Check for proper list in Common Lisp
Asked Answered
F

4

5

Is there a standard function in Common Lisp that can check against improper lists (i.e. circular and dotted lists) without signaling an error? list-length can check against circular lists (it returns nil for them), but signals type-error when given a dotted list.

Scheme's list? traverses the whole list to make sure it is not dotted or circular; Common Lisp's listp only checks that it's given nil or a cons cell.

Here's the simplest I could come up with:

(defun proper-list-p (x)
  (not (null (handler-case (list-length x) (type-error () nil)))))

Since several implementations have been suggested and many unexpected problems have been found, here's a test suite for aspiring proper-list-p writers:

(defun circular (xs)
  (let ((xs (copy-list xs)))
    (setf (cdr (last xs)) xs)
    xs))

(assert (eql t (proper-list-p '())))
(assert (eql t (proper-list-p '(1))))
(assert (eql t (proper-list-p '(1 2))))
(assert (eql t (proper-list-p '(1 2 3))))

(assert (not (proper-list-p 1)))
(assert (not (proper-list-p '(1 . 2))))
(assert (not (proper-list-p '(1 2 . 3))))
(assert (not (proper-list-p '(1 2 3 . 4))))

(assert (not (proper-list-p (circular '(1)))))
(assert (not (proper-list-p (circular '(1 2)))))
(assert (not (proper-list-p (circular '(1 2 3)))))
(assert (not (proper-list-p (list* 1 (circular '(2))))))
(assert (not (proper-list-p (list* 1 2 (circular '(3 4))))))
Fogged answered 16/2, 2020 at 11:13 Comment(0)
A
3

There is no standard function to do this, perhaps because such a function was seen as rather expensive if it was to be correct, but, really, this just seems like am omission from the language to me.

A minimal (not very performant) implementation, which does not rely on handling errors (Python people think that's a reasonable way to program, I don't, although this is a stylistic choice), is, I think

(defun proper-list-p (l)
  (typecase l
    (null t)
    (cons
     (loop for tail = l then (cdr tail)
           for seen = (list tail) then (push tail seen)
           do (cond ((null tail)
                     (return t))
                    ((not (consp tail))
                     (return nil))
                    ((member tail (rest seen))
                     (return nil)))))))

This takes time quadratic in the length of l, and conses proportional to the length of l.
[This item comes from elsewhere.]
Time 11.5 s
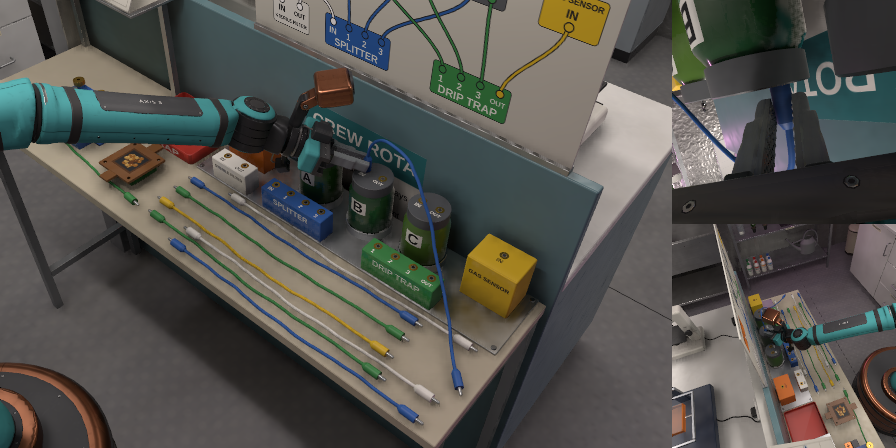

You can obviously do better using an hashtable for the occurs check, and you can use a tortoise-&-hare algorithm do avoid the occurs check (but I'm not sure what the complexity of that is off the top of my head).
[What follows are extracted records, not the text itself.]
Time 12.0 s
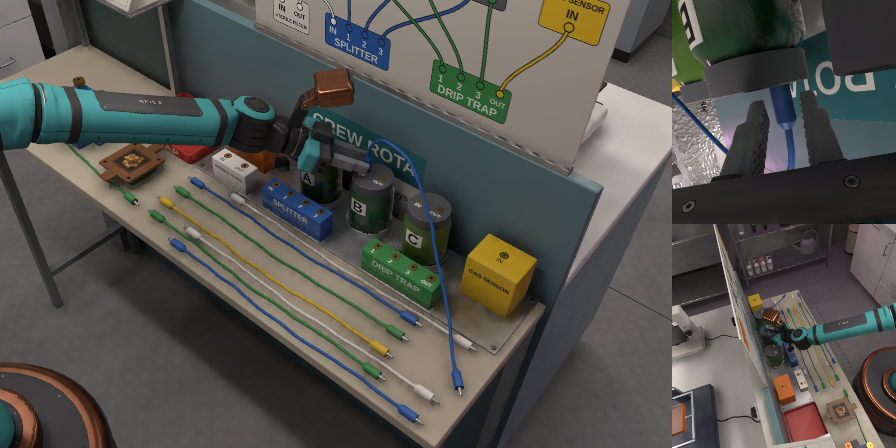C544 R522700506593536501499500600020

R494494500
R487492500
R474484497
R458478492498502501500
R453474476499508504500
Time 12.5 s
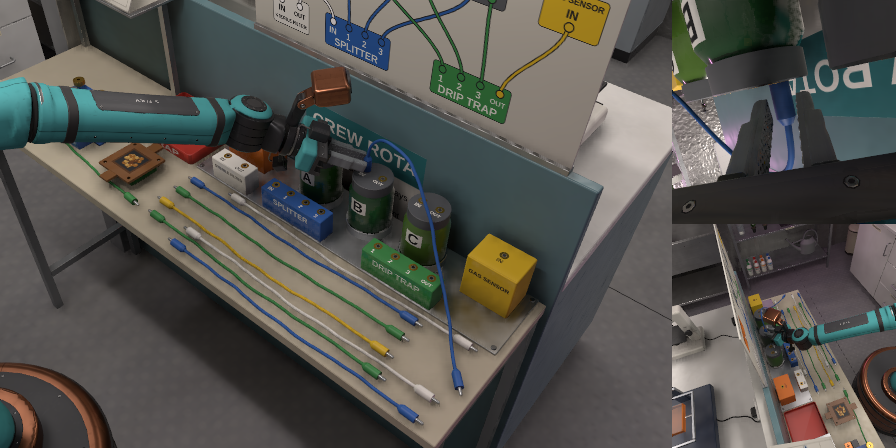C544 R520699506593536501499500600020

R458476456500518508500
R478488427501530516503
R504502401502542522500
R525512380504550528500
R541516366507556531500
I am sure there are much better functions than this in libraries. In particular Alexandria has one.


While thinking about this question, I also wrote this function:

(defun classify-list (l)
  "Classify a possible list, returning four values.

The first value is a symbol which is
- NULL if the list is empty;
- LIST if the list is a proper list;
- CYCLIC-LIST if it contains a cycle;
- IMPROPER-LIST if it does not end with nil;
- NIL if it is not a list.

The second value is the total number of conses in the list (following
CDRs only).  It will be 0 for an empty list or non-list.

The third value is the cons at which the cycle in the list begins, or
NIL if there is no cycle or the list isn't a list.

The fourth value is the number if conses in the cycle, or 0 if there is no cycle.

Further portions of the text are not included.